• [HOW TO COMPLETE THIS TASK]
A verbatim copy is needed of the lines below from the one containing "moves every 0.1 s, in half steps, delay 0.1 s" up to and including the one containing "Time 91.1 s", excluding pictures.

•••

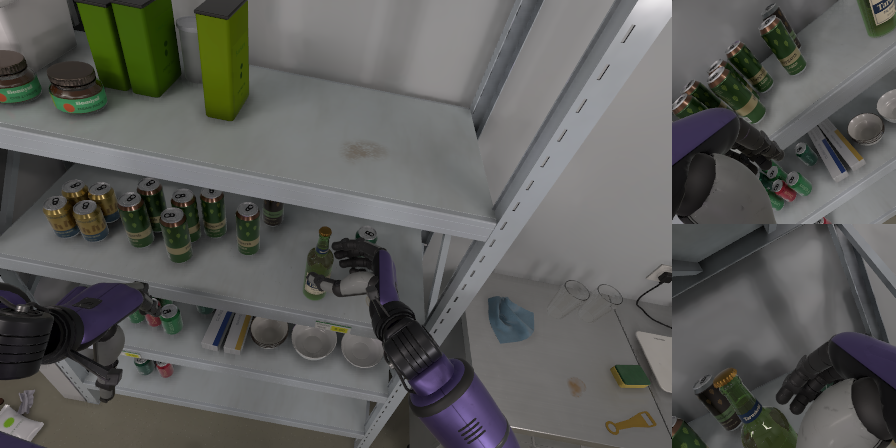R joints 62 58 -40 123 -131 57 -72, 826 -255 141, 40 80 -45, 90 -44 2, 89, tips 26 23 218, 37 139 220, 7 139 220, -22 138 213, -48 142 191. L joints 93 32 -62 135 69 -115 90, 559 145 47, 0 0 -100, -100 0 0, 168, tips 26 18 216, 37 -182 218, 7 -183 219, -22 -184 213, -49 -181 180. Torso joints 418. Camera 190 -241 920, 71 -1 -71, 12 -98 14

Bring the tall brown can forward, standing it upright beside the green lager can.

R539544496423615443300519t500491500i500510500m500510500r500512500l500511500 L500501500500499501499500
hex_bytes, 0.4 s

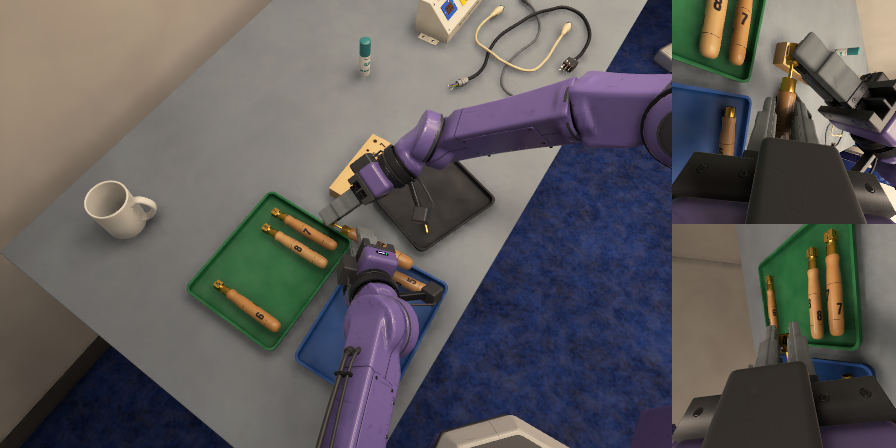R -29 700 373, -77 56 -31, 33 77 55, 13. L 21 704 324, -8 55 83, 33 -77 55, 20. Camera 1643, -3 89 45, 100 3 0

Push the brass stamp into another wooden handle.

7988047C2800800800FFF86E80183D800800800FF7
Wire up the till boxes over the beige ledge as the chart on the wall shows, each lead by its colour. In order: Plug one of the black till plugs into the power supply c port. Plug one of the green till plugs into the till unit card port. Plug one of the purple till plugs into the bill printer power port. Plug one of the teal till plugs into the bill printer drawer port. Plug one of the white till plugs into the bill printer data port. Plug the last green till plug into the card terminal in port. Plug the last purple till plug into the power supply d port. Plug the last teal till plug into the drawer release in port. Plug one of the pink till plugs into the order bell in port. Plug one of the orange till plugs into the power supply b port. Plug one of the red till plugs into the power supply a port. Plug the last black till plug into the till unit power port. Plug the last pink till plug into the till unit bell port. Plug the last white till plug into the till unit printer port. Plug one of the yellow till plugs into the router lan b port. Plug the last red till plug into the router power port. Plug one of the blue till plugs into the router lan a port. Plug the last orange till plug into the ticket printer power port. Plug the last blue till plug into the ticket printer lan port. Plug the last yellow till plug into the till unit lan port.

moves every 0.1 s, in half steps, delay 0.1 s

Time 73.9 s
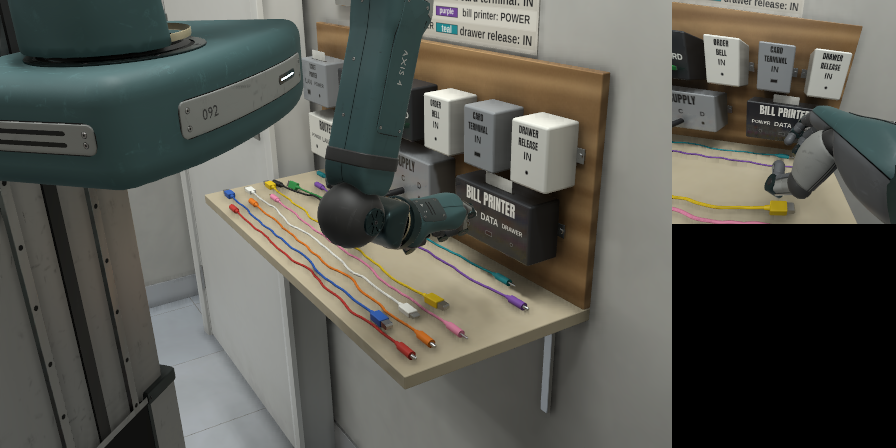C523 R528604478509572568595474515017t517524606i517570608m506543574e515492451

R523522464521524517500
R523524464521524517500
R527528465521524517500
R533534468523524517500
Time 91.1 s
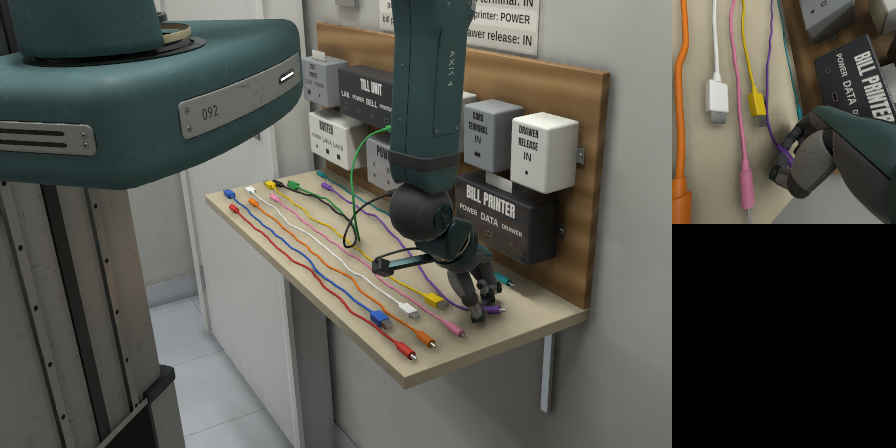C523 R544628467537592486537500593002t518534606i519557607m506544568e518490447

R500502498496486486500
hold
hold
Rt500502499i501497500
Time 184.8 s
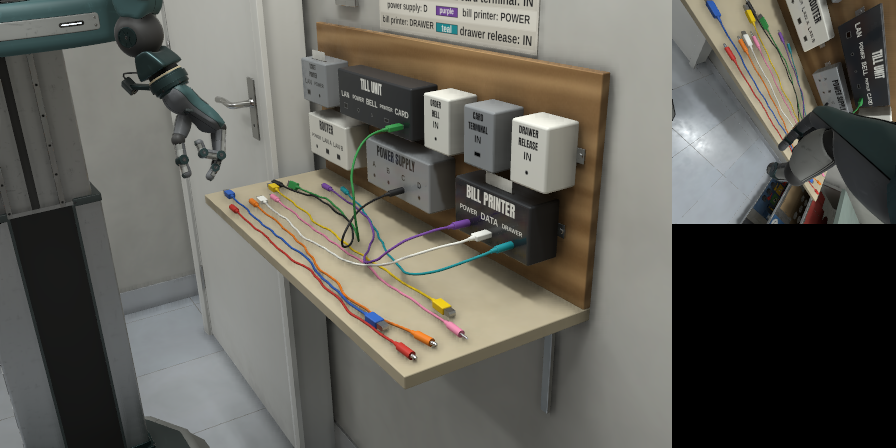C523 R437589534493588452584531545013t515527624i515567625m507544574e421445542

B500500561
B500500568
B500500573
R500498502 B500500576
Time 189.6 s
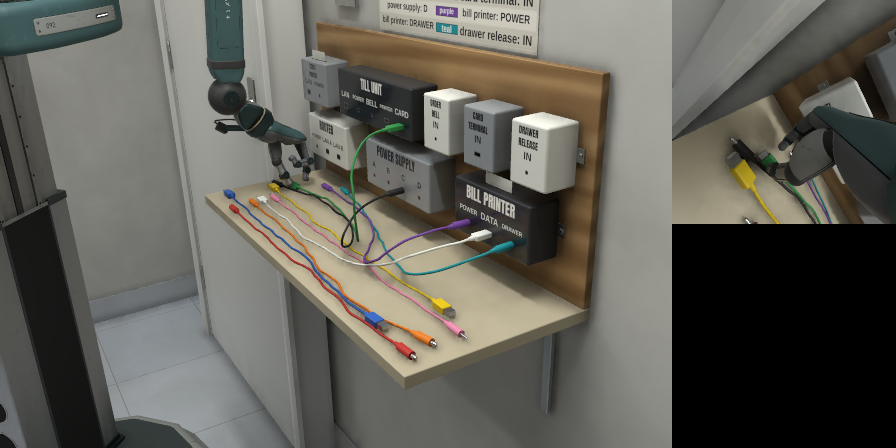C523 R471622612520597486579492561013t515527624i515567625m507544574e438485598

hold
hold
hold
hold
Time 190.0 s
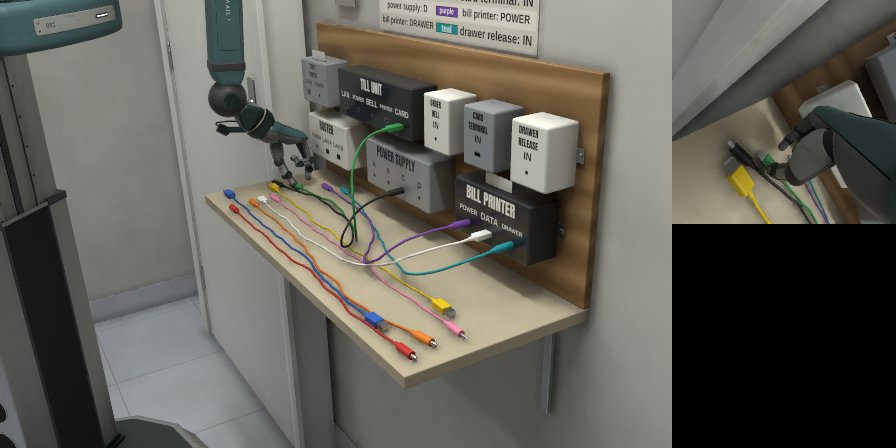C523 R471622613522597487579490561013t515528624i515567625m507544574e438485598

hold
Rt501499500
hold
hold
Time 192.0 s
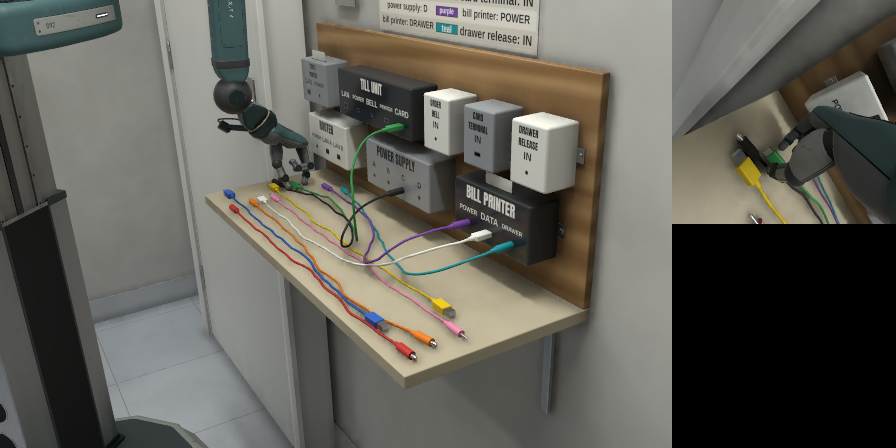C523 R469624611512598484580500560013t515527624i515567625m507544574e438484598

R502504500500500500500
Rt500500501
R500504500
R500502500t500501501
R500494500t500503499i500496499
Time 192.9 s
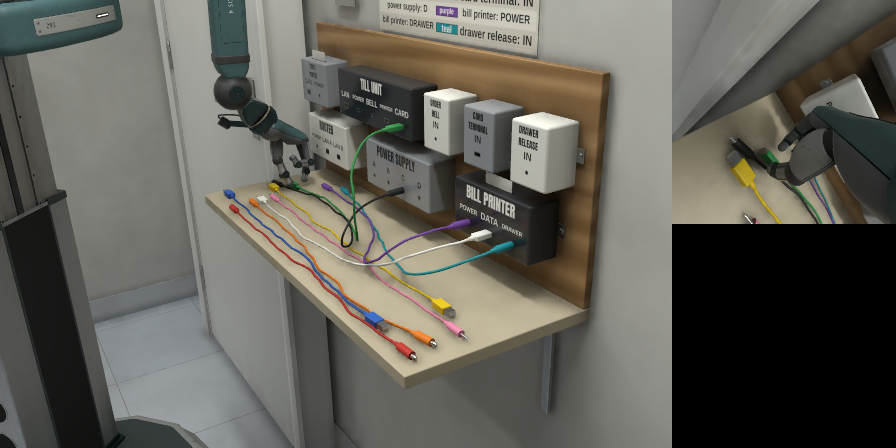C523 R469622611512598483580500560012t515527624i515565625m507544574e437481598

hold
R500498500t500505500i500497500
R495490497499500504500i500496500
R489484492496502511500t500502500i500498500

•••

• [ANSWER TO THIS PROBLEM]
moves every 0.1 s, in half steps, delay 0.1 s

Time 73.9 s
C523 R528604478509572568595474515017t517524606i517570608m506543574e515492451

R523522464521524517500
R523524464521524517500
R527528465521524517500
R533534468523524517500
Time 91.1 s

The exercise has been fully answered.